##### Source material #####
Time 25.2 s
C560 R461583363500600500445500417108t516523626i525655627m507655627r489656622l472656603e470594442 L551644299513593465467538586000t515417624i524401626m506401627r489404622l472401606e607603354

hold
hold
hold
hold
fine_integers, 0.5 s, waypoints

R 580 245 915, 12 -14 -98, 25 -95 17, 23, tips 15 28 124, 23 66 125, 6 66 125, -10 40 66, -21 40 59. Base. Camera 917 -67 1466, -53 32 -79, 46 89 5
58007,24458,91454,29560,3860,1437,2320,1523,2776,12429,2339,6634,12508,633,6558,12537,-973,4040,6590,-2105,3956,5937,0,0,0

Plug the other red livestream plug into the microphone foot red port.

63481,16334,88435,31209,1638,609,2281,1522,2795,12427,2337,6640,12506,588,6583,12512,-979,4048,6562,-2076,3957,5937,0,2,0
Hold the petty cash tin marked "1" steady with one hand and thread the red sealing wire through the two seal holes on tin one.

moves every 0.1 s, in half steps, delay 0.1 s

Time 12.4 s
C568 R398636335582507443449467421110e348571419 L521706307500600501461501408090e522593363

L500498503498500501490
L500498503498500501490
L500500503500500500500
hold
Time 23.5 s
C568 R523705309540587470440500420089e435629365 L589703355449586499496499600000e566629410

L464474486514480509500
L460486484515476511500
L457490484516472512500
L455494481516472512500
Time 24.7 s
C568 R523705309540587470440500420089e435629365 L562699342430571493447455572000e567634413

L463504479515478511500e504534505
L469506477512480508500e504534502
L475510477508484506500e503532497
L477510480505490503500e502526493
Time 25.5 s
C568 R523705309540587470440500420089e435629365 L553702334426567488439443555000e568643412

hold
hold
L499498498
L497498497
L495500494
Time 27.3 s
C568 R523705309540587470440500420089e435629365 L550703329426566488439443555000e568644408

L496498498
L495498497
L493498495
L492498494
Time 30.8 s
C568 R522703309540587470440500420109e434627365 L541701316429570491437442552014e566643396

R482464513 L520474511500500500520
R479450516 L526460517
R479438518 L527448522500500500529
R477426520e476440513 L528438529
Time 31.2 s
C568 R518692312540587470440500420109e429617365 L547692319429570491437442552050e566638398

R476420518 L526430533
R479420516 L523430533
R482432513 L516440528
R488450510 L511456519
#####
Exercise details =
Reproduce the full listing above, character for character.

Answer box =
Time 25.2 s
C560 R461583363500600500445500417108t516523626i525655627m507655627r489656622l472656603e470594442 L551644299513593465467538586000t515417624i524401626m506401627r489404622l472401606e607603354

hold
hold
hold
hold
fine_integers, 0.5 s, waypoints

R 580 245 915, 12 -14 -98, 25 -95 17, 23, tips 15 28 124, 23 66 125, 6 66 125, -10 40 66, -21 40 59. Base. Camera 917 -67 1466, -53 32 -79, 46 89 5
58007,24458,91454,29560,3860,1437,2320,1523,2776,12429,2339,6634,12508,633,6558,12537,-973,4040,6590,-2105,3956,5937,0,0,0

Plug the other red livestream plug into the microphone foot red port.

63481,16334,88435,31209,1638,609,2281,1522,2795,12427,2337,6640,12506,588,6583,12512,-979,4048,6562,-2076,3957,5937,0,2,0
Hold the petty cash tin marked "1" steady with one hand and thread the red sealing wire through the two seal holes on tin one.

moves every 0.1 s, in half steps, delay 0.1 s

Time 12.4 s
C568 R398636335582507443449467421110e348571419 L521706307500600501461501408090e522593363

L500498503498500501490
L500498503498500501490
L500500503500500500500
hold
Time 23.5 s
C568 R523705309540587470440500420089e435629365 L589703355449586499496499600000e566629410

L464474486514480509500
L460486484515476511500
L457490484516472512500
L455494481516472512500
Time 24.7 s
C568 R523705309540587470440500420089e435629365 L562699342430571493447455572000e567634413

L463504479515478511500e504534505
L469506477512480508500e504534502
L475510477508484506500e503532497
L477510480505490503500e502526493
Time 25.5 s
C568 R523705309540587470440500420089e435629365 L553702334426567488439443555000e568643412

hold
hold
L499498498
L497498497
L495500494
Time 27.3 s
C568 R523705309540587470440500420089e435629365 L550703329426566488439443555000e568644408

L496498498
L495498497
L493498495
L492498494
Time 30.8 s
C568 R522703309540587470440500420109e434627365 L541701316429570491437442552014e566643396

R482464513 L520474511500500500520
R479450516 L526460517
R479438518 L527448522500500500529
R477426520e476440513 L528438529
Time 31.2 s
C568 R518692312540587470440500420109e429617365 L547692319429570491437442552050e566638398

R476420518 L526430533
R479420516 L523430533
R482432513 L516440528
R488450510 L511456519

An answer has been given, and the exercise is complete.